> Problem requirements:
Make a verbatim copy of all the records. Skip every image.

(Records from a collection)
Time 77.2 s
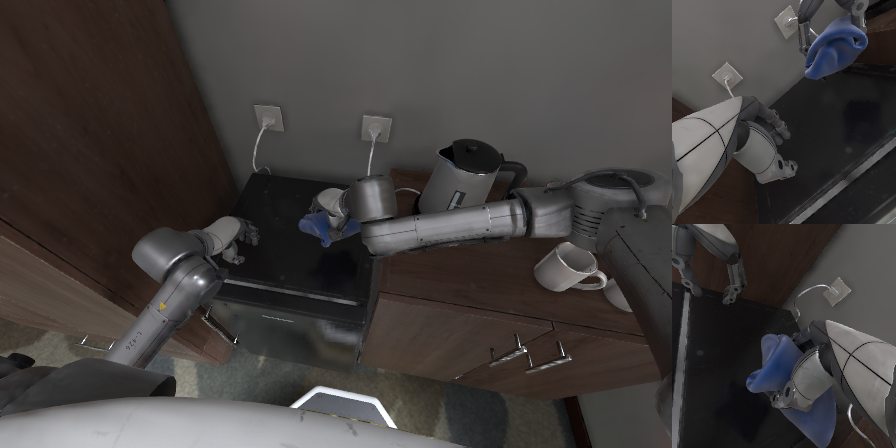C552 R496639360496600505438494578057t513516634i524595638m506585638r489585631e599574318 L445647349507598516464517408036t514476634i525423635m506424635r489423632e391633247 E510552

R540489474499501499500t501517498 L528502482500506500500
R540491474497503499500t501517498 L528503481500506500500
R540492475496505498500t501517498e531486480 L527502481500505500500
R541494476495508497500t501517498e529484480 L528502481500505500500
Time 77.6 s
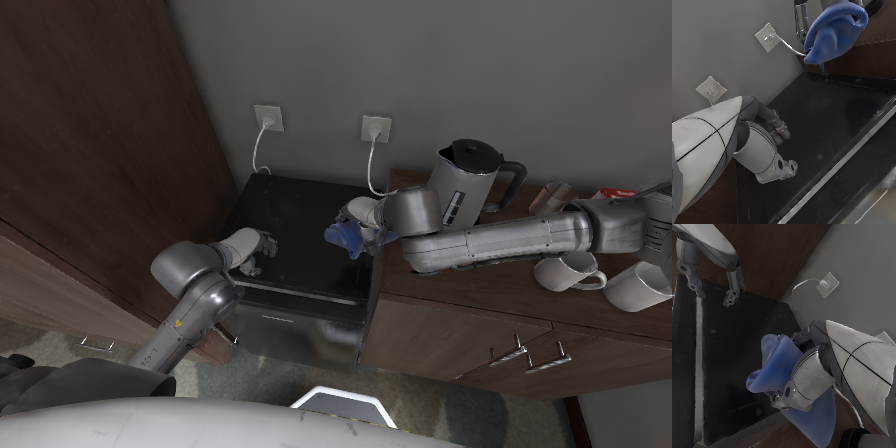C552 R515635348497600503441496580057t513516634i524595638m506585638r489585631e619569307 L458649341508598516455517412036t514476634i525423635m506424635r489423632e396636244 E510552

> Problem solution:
Time 77.2 s
C552 R496639360496600505438494578057t513516634i524595638m506585638r489585631e599574318 L445647349507598516464517408036t514476634i525423635m506424635r489423632e391633247 E510552

R540489474499501499500t501517498 L528502482500506500500
R540491474497503499500t501517498 L528503481500506500500
R540492475496505498500t501517498e531486480 L527502481500505500500
R541494476495508497500t501517498e529484480 L528502481500505500500
Time 77.6 s
C552 R515635348497600503441496580057t513516634i524595638m506585638r489585631e619569307 L458649341508598516455517412036t514476634i525423635m506424635r489423632e396636244 E510552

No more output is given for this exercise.